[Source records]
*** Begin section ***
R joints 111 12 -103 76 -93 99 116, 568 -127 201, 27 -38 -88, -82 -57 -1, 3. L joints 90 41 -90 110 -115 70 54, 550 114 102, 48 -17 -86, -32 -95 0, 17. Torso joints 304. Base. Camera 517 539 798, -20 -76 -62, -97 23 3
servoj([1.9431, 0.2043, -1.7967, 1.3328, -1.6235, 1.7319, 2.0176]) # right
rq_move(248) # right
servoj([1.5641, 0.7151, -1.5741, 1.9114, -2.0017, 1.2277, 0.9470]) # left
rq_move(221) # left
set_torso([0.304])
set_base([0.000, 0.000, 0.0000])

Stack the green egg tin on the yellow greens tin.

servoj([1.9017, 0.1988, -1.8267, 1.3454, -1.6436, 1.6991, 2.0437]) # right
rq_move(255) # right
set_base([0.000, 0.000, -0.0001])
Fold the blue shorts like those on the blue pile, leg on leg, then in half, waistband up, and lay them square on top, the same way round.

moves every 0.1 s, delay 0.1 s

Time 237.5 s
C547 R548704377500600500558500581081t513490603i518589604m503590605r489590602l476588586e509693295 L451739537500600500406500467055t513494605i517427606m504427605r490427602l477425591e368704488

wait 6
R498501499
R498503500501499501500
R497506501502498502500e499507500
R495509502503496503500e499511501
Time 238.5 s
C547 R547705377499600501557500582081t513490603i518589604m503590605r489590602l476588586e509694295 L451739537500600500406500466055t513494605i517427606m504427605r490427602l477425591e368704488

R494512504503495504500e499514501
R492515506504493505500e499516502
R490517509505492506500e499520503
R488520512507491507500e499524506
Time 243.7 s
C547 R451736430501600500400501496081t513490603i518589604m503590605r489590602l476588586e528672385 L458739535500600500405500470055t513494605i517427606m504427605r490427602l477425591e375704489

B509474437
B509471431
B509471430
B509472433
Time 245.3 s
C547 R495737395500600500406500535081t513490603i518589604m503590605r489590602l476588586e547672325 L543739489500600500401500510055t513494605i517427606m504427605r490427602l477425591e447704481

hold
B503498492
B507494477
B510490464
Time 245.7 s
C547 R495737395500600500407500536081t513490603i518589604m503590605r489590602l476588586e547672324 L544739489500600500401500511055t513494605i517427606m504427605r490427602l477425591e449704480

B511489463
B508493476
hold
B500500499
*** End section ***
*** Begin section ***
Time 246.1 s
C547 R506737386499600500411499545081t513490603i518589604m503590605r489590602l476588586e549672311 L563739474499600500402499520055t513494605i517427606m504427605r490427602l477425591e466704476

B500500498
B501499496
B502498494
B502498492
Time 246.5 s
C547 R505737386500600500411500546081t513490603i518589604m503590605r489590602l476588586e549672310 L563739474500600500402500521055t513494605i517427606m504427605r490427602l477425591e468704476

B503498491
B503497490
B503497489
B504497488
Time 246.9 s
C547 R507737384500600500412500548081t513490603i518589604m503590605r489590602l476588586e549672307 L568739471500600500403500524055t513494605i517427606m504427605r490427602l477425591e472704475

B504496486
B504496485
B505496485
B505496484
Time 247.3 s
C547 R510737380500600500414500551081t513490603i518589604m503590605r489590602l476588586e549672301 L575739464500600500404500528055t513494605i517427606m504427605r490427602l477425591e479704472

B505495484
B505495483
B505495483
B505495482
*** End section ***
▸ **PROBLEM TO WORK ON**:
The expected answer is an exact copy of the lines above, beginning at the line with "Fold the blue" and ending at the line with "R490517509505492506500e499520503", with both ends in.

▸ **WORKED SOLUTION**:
Fold the blue shorts like those on the blue pile, leg on leg, then in half, waistband up, and lay them square on top, the same way round.

moves every 0.1 s, delay 0.1 s

Time 237.5 s
C547 R548704377500600500558500581081t513490603i518589604m503590605r489590602l476588586e509693295 L451739537500600500406500467055t513494605i517427606m504427605r490427602l477425591e368704488

wait 6
R498501499
R498503500501499501500
R497506501502498502500e499507500
R495509502503496503500e499511501
Time 238.5 s
C547 R547705377499600501557500582081t513490603i518589604m503590605r489590602l476588586e509694295 L451739537500600500406500466055t513494605i517427606m504427605r490427602l477425591e368704488

R494512504503495504500e499514501
R492515506504493505500e499516502
R490517509505492506500e499520503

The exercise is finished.